O Ailton, tendo ocupado, desde novo, cargos públicos importantes, inclusive o da Presidência da CODETINS aqui, tinha umas peculiaridades, no sentido de externar uma autoridade que às vezes afastava as pessoas de seu convívio mais imediato. No trato pessoal, e como anfitrião, entretanto, foi pessoa capaz das maiores amabilidades, e ao longo de muitos anos convivemos, com nossas famílias, em ocasiões festivas sempre muito bem preparadas quando eram nas casas dele, desde a aprazível chácara em Aparecida de Goiânia, até a outra que preparou aqui em Palmas, às margens do Lago. Sua personalidade se complementava com o doce temperamento de sua companheira para toda a vida, a Marialda.
Seus amigos e familiares acompanharam o desvelo com que se conduziu durante a prolongada doença dela. Ele sim carregou água no jacá para seu amor, desdobrando-se com seus quereres e necessidades nesse período final, tal como ela fez com ele ao longo de toda sua vida em comum. Tenho refletido bastante, sobre o impacto (hoje uma realidade médica) que a perda de entes tão queridos pode provocar naqueles que ficam. No caso do Ailton, tanto ouvi suas lamúrias e desejos de reencontrar-se com sua amada, que resta uma simples conclusão: ainda estava forte, morreu de banzo.

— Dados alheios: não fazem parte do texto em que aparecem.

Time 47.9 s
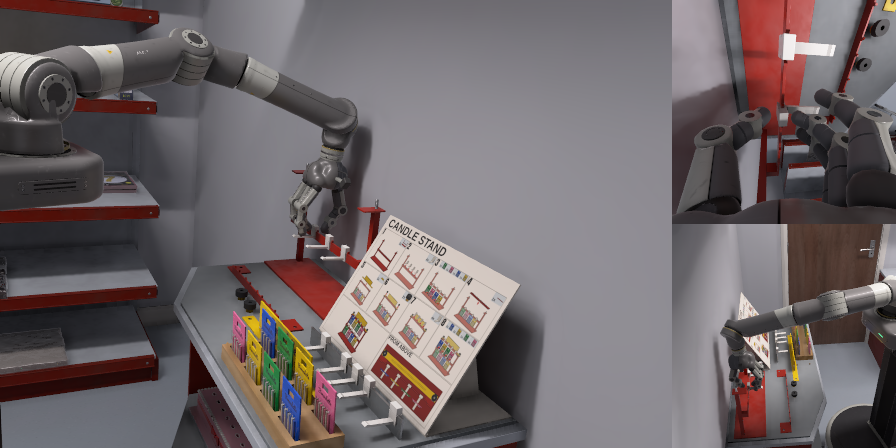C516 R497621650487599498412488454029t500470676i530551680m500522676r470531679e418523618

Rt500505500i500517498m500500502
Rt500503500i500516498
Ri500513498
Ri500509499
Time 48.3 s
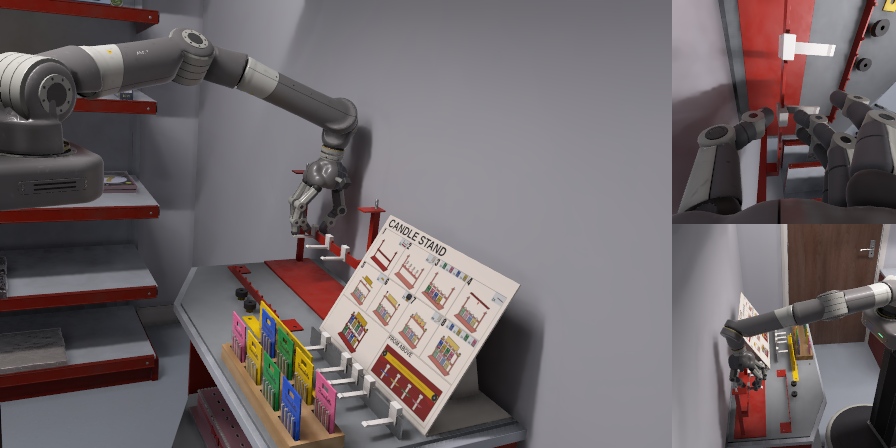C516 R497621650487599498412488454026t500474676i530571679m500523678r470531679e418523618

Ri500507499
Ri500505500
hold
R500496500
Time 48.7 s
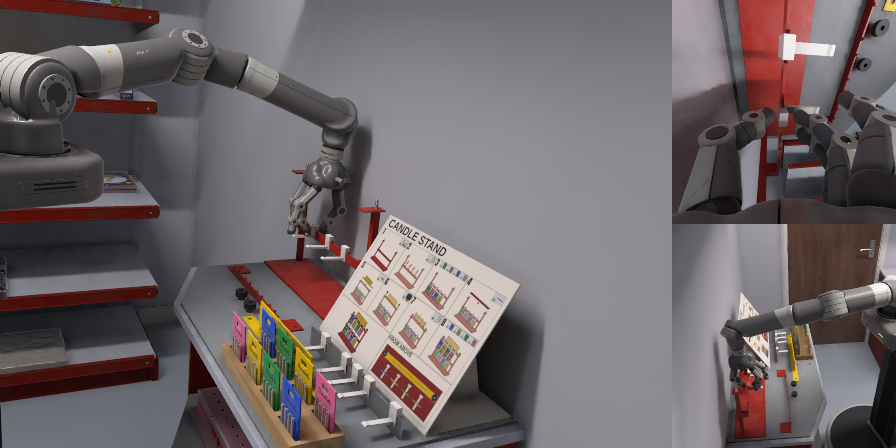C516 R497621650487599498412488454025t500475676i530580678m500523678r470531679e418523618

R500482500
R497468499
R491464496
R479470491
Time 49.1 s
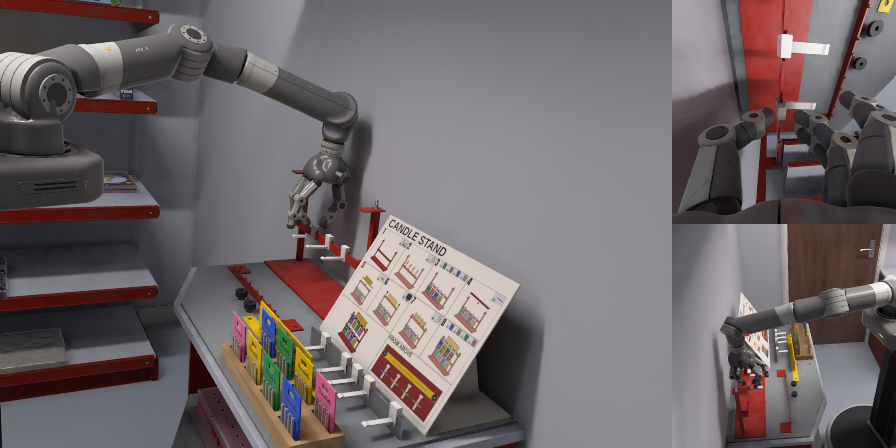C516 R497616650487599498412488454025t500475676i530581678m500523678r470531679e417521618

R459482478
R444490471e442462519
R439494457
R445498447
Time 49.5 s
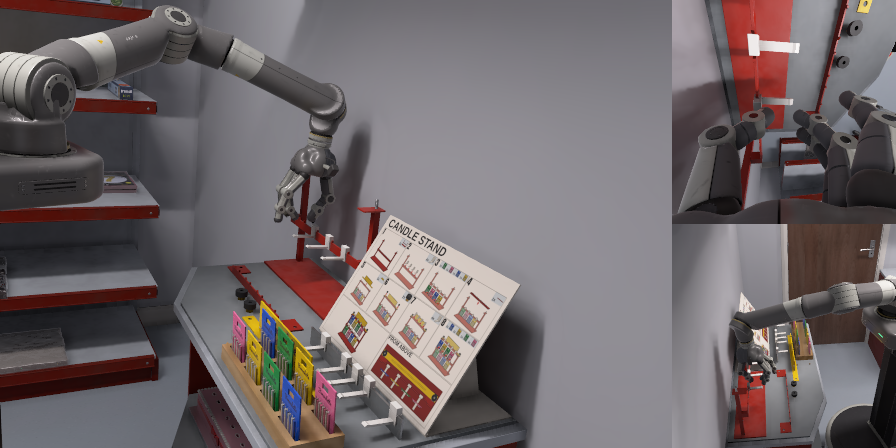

Entristecidos ficaram todos os seus amigos com sua partida, ao saber que será sepultado na tarde de hoje em Goiânia. Se consolo há, resta pensarmos que caminhou para junto de sua companheira.
Walfredo Antunes de Oliveira Filho é Arquiteto, Co-Autor do Plano Urbanístico de Palmas, Professor da UFT e Medalha “Lúcio Costa” de Urbanismo pelo IAB.